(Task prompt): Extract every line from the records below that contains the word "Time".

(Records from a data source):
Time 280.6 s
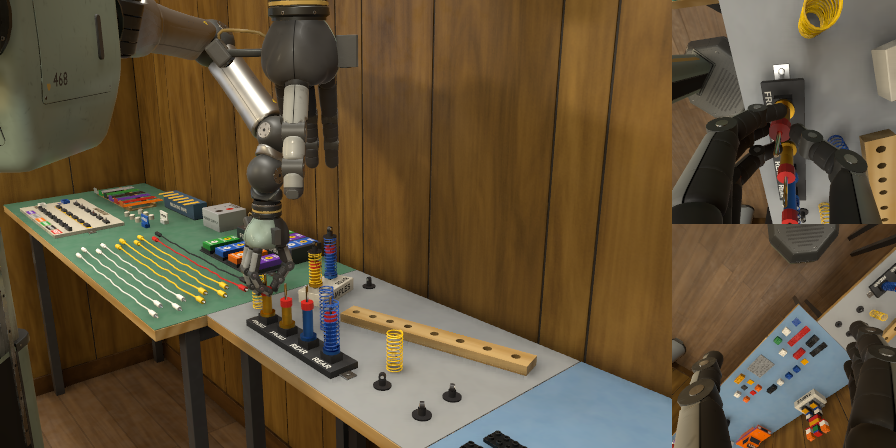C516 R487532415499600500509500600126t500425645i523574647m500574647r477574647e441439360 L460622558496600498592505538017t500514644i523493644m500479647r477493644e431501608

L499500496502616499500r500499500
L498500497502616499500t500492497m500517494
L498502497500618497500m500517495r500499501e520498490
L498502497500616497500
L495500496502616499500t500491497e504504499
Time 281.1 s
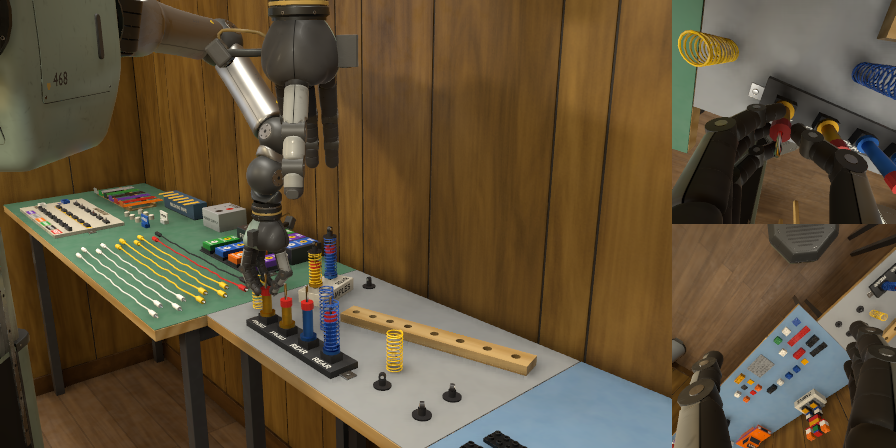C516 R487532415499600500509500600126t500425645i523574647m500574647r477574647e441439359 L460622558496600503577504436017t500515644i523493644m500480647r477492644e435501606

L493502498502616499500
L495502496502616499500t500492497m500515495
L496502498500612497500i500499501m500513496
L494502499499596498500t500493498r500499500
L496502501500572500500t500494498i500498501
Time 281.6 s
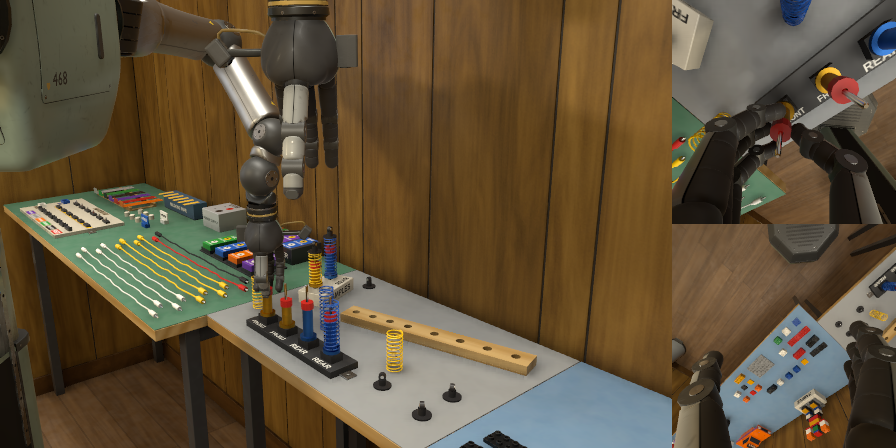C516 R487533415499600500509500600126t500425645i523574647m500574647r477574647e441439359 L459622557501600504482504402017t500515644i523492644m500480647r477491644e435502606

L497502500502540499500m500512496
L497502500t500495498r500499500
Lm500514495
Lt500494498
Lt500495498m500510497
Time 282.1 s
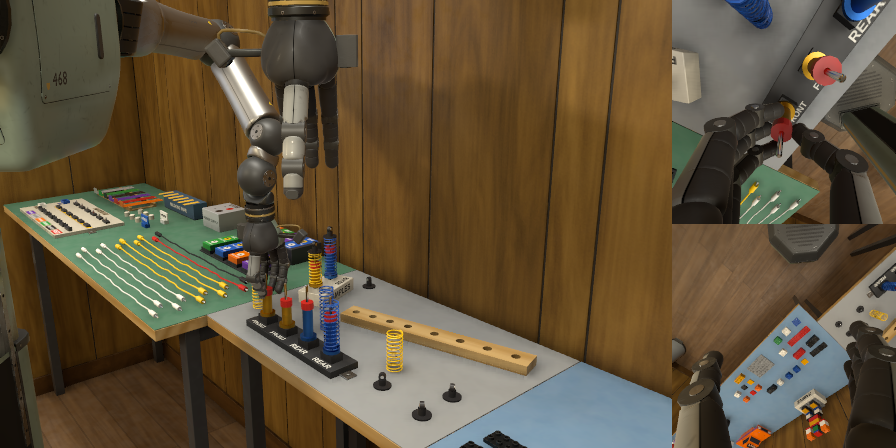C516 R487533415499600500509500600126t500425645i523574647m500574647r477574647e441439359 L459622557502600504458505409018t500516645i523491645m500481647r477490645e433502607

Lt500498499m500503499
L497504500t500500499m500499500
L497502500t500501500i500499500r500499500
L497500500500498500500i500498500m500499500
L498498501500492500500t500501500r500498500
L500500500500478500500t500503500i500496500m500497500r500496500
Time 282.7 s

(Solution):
Time 280.6 s
Time 281.1 s
Time 281.6 s
Time 282.1 s
Time 282.7 s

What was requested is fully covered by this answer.